Flourless Espresso & Dark Chocolate Cake

Prepping time: 15 mins – Baking time: 35-40 mins – Yield: 16 pcs

Ingredients

  • ½ cup granulated sugar
  • ½ cup of unsalted butter, softened at room temperature
  • 250 gr dark chocolate (I used around 70-80% cacao but you can use whatever you prefer. If you use more than that, consider adding a bit more sugar)
  • ¼ cup of boiling water
  • 4 eggs, separated
  • 1 fresh single espresso (or 1 tsp instant espresso powder)
  • 1 tsp of vanilla extract
  • 1 tsp cacao powder
  • ½ tsp salt
  • Powdered sugar & fruits for decorating

Instructions

Preheat your oven to 190 degrees Celsius and boil some water in your kettle. Break up your chocolate in small pieces and pour 1/4 cup (60ml) of boiling water over the chocolate. Add one cup of fresh espresso. You can also use instant espresso powder (1tsp) or both for extra coffee flavour. While you let that sit, separate the eggs in two large bowls. Using a hand mixer, beat the egg white until it’s very firm. Give your chocolate mixture a stir every now and then so that the chocolate completely melts and incorporates into the espresso and hot water.

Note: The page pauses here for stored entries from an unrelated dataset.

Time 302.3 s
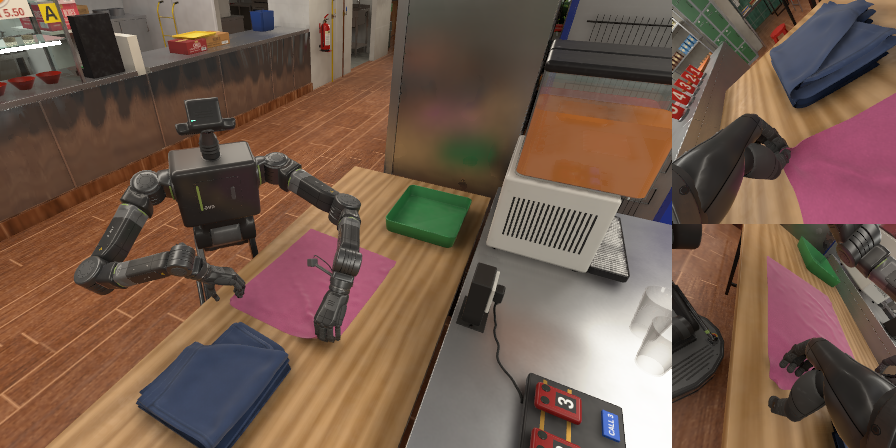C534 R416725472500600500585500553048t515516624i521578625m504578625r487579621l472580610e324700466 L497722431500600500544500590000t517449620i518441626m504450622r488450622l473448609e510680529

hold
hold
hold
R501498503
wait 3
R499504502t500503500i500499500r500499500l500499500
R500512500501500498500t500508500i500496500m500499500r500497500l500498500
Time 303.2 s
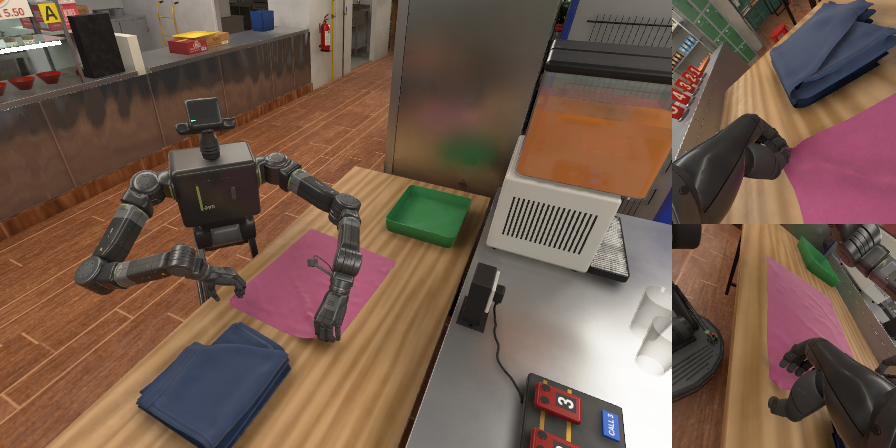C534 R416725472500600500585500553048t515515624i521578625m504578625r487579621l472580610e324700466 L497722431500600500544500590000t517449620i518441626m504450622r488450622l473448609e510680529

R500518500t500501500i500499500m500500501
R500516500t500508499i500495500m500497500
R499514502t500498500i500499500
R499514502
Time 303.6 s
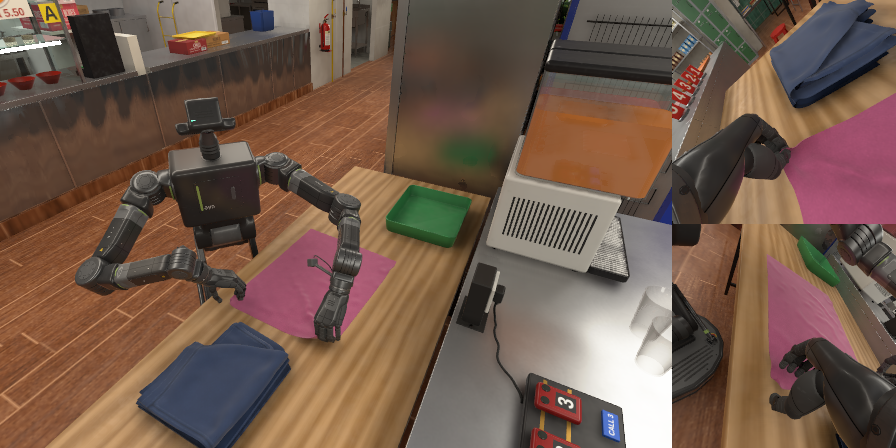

Add your softened butter, sugar, salt, cacao powder and vanilla extract to the egg yolks and cream together with your hand mixer or spatula, whichever you prefer. Once the chocolate has fully melted, add the mixture to your egg yolks & butter. Now take a look at your egg white. If it has started to separate a bit, just quickly beat it again so that all the egg white is nice and fluffy. Scoop in the egg whites with a spatula, folding it in carefully to preserve as much air & fluffiness in your batter.

Poor the mixture into your cake form. You can use anything you like. I went for a larger diameter because I like this cake to be thin (you could use a brownie tin too), but if you want a thicker cake, use a cake form with a smaller diameter. Note that this will add ±5 mins to your baking time and your might want to let the cake set in the fridge a bit longer.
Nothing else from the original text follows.